His second wife, Jeanne, is still alive and occasionally attends Burning Man. I am not making this up.

In fact, she did her second Reddit AMA just a few days ago.
posted by svenx at 3:59 PM on October 9, 2014


Lucy had a certain something to her, though. This one has been my favorite for a while. Whenever the power goes out I am compelled to yell "YOU STUPID DARKNESS!"
posted by emjaybee at 5:20 PM on October 9, 2014 [6 favorites]


Sometimes a football is just a smoke.
posted by mule98J at 5:43 PM on October 9, 2014 [1 favorite]
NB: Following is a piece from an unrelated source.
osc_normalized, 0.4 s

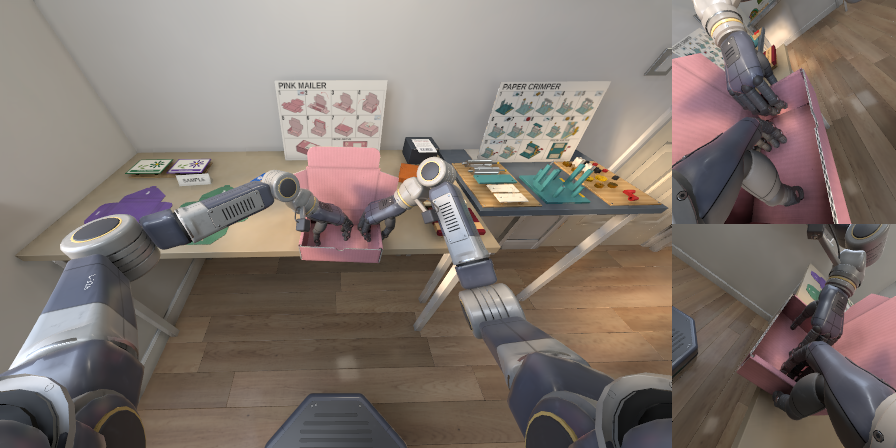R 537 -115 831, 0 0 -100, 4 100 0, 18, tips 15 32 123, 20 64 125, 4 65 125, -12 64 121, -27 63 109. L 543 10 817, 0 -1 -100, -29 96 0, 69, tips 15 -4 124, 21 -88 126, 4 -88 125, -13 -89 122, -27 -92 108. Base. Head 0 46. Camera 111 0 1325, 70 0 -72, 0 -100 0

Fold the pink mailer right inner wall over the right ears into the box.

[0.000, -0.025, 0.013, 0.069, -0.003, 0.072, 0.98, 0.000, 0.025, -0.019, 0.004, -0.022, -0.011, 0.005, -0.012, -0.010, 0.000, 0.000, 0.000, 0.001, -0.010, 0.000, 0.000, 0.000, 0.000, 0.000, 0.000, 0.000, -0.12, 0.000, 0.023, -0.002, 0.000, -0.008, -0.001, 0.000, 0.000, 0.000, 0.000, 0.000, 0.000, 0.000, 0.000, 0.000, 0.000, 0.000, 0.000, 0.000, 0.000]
Violet was the first to yank away the football.
posted by brujita at 5:56 PM on October 9, 2014


> I think Schulz' apparent disdain for psychiatry is probably more an outgrowth of his own personal dealings with depression.

There's generational attitudes, too. It's a belief from that era that your neurosis is simply a sign of insufficient maturity or self-control, and that instead of dwelling on your depression you should work harder, or maybe start praying more.
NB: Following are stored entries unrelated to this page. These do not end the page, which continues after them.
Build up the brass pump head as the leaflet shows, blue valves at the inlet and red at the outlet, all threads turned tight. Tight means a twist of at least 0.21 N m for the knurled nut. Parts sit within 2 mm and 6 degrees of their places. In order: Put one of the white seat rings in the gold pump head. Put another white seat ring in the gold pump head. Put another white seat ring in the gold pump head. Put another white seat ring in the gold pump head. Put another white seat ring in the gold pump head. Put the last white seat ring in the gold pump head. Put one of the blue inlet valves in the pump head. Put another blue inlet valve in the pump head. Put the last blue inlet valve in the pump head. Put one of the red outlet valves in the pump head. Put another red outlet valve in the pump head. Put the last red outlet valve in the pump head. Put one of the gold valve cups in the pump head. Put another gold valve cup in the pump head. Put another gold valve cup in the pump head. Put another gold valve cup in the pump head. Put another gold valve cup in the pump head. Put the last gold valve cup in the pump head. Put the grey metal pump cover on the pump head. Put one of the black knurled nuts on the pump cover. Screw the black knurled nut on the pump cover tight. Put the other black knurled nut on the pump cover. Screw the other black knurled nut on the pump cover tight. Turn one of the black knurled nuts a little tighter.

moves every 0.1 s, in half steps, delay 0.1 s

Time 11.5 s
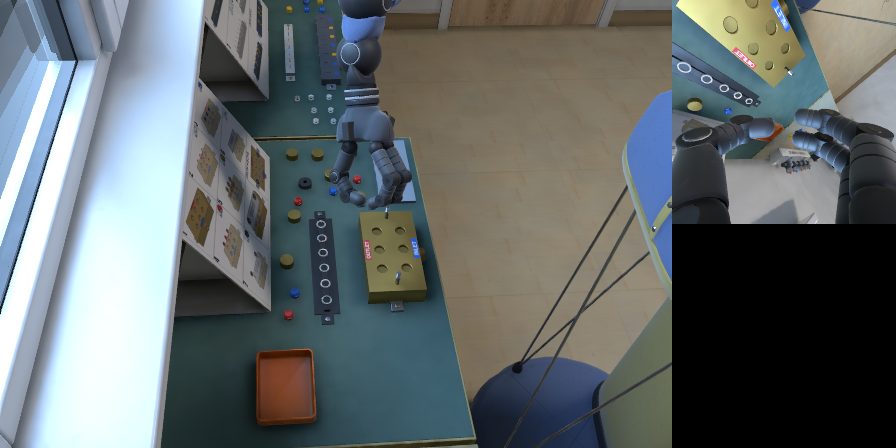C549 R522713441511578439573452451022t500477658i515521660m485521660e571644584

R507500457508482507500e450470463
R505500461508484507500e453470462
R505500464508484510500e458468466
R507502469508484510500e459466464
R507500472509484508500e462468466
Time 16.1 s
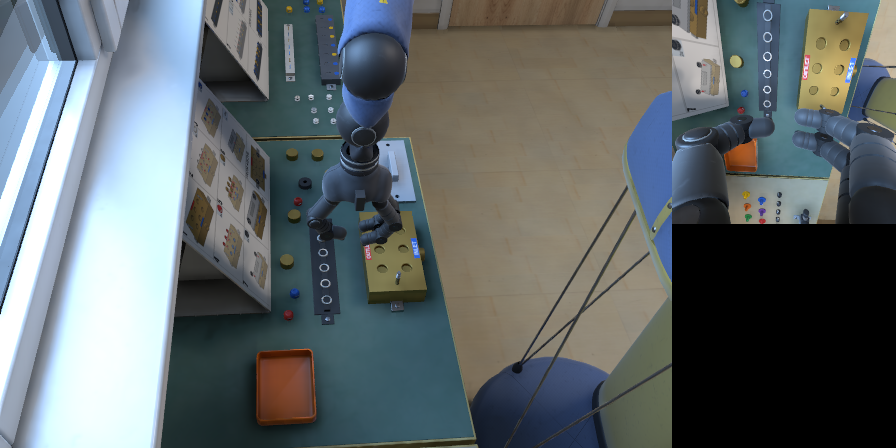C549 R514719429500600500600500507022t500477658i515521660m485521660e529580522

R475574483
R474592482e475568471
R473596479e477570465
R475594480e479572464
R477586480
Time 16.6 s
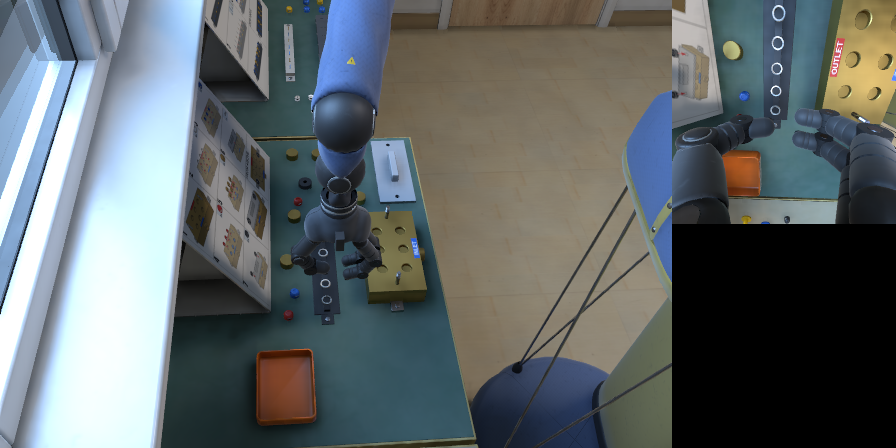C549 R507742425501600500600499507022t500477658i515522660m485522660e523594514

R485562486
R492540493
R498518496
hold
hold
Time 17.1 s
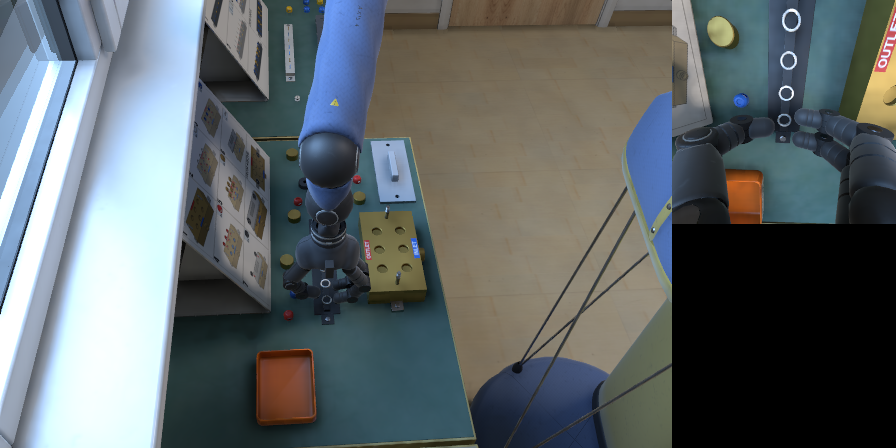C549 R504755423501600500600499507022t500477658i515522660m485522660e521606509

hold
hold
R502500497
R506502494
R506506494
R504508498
"Peanuts" gained traction at the end of the 1950s, when psychiatric therapy had become a popular middlebrow topic. Schulz might have also been obliquely working out his own feelings about it too, but it would have been in the context of the media frequently discussing psychological research and psychiatric therapy, and comedians like Woody Allen, Bob Newhart, and Nichols and May mining psychology for jokes. That cultural conflict between rural conservatism and educated liberalism was as much a thing fifty years ago as it is now.
posted by ardgedee at 6:16 PM on October 9, 2014 [2 favorites]


Violet was the first to yank away the football.


Whatever happened to her?
posted by Buttons Bellbottom at 9:58 AM on October 10, 2014


She receded into the background when Lucy became dominant, probably because Lucy was a far more complex character, while Violet was mostly defined by snobbiness and bullying. But she appeared in the strip all the way until 1997. She mostly played outfield on the baseball team.
posted by maxsparber at 12:02 PM on October 10, 2014


I was trying to track down the 1960's Mad parody of the Peanuts gang as hippies (it features I think Violet and Linus deciding to make out on his blanket or something), but found this page instead.
posted by Nevin at 12:17 PM on October 10, 2014 [1 favorite]


For posterity: this is a project by MeFi's own ericbop.